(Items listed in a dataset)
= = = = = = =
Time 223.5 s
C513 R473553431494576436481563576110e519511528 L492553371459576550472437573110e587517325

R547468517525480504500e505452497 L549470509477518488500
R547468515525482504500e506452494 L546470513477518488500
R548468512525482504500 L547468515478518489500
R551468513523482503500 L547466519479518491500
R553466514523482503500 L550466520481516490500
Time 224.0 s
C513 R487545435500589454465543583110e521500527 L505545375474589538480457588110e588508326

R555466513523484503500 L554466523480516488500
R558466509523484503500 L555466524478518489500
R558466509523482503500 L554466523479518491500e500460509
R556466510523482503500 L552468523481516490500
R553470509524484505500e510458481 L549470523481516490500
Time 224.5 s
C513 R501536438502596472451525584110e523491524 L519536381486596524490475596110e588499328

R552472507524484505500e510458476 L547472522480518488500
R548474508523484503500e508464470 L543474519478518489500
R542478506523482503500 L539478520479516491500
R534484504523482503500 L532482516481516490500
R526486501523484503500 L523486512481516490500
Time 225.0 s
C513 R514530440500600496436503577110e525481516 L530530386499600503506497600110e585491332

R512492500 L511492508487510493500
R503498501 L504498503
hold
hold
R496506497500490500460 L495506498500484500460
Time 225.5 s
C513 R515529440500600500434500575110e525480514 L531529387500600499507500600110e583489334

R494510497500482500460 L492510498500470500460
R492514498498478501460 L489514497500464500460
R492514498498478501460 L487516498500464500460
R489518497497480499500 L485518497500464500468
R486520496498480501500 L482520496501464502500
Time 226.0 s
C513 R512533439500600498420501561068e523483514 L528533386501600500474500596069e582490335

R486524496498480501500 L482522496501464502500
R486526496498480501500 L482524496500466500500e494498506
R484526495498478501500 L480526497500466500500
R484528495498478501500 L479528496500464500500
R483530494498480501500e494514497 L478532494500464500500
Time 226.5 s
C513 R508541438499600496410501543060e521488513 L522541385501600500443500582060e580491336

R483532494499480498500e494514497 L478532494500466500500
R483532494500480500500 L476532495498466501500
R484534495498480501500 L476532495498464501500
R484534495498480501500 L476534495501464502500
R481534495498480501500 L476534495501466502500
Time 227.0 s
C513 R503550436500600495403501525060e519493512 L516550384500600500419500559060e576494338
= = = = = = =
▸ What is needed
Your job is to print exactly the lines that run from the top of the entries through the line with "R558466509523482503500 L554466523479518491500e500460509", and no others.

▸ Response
Time 223.5 s
C513 R473553431494576436481563576110e519511528 L492553371459576550472437573110e587517325

R547468517525480504500e505452497 L549470509477518488500
R547468515525482504500e506452494 L546470513477518488500
R548468512525482504500 L547468515478518489500
R551468513523482503500 L547466519479518491500
R553466514523482503500 L550466520481516490500
Time 224.0 s
C513 R487545435500589454465543583110e521500527 L505545375474589538480457588110e588508326

R555466513523484503500 L554466523480516488500
R558466509523484503500 L555466524478518489500
R558466509523482503500 L554466523479518491500e500460509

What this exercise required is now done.